E Markets: It Is Not Enough

Today is about logically insufficient conditions as investors are likely to see that the tape alone is not enough to support an extended rally up is risky assets. UK PM May faces her Brexit plan not having enough votes to pass and her government not having enough support to stand.  

China faces growth issues as the PBOC easing is not enough to support the economy and the government’s fiscal plans aren’t enough to help either. Though the rally back in risk today extends Beijing the courtesy of a bounce but with plenty of confusing signals. ECB Draghi faces the grim reality that negative rates and rolling over the bonds bought is insufficient to support the flagging economy and fight disinflation from lower oil prices. German GDP for 2018 was sharply lower than the previous 5 years even with better trade and a weaker EUR to support it.  Still, the nation has probably avoided a technical recession in 2H2018 with domestic demand key.  
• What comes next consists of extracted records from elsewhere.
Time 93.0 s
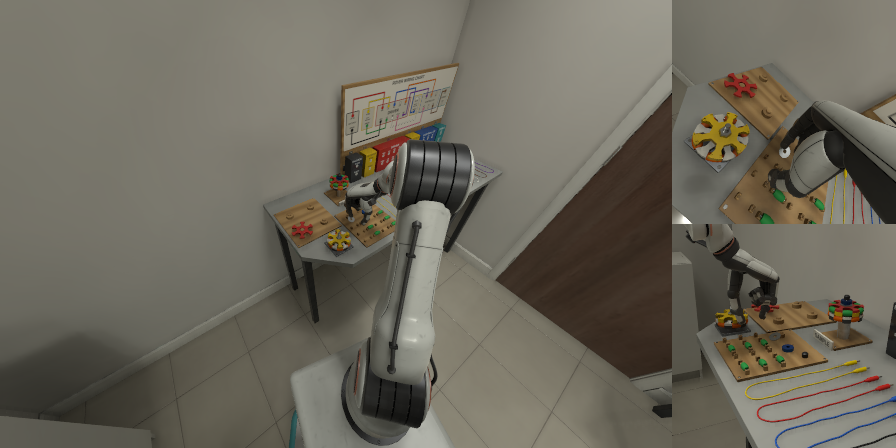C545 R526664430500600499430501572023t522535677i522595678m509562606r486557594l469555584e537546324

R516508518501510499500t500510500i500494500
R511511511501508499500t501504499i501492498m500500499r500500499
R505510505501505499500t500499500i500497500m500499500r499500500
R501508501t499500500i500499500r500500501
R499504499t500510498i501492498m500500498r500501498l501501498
If the problems in Europe’s strongest economy continue in 2019 its going to be harder for ECB action given the Draghi exit and plans for normalization. In the background, today is about doubt even as the tape bounces on China hopes and the usual squeeze back from a blue Monday. GBP is the center of attention but the actual votes seems a long time away for traders and its result likely already priced with a hard Brexit or another referendum the likely outcomes after the dust settles. Given that no one wants the PM job in the Tory Party – UK May is likely to lead until another election is forced where another hung Parliament produces more of the same. The GBP seems stuck in a bigger 1.26-1.31 range for the short-term and that maybe the foreshadowing for equities as the bounce up over the last 2 weeks seems not enough to break out for a larger rally. 

Question for the Day:Is the China effort to spur growth sufficient for 2019? Beijing intends to improve credit availability for smaller companies, accelerate infrastructure investment and cut taxes.Under the plan, Beijing will cut value-added tax rates for some companies, including in manufacturing, and hand tax rebates to others. China also plans to step up fiscal expenditure this year, in what looks like a Keynesian push to help companies. Xu Hongcai, Assistant Minister of Finance, told reporters in Beijing that the government was determined to ease the burden on small enterprises and the manufacturing industry, adding: “The focus is on enhancement and efficiency.” China’s central bank has promised to make monetary policy more forward-looking, flexible and targeted. The People’s Bank of China also vowed to keep liquidity “reasonably ample” - which could calm worries that firms could run short of funds. The country’s state planner has also weighed in. The National Development and Reform Commission (NDRC) said China will strengthen monitoring of its economic situation and improve its “reserve” of economic policies, as it targets “a good start” to 2019.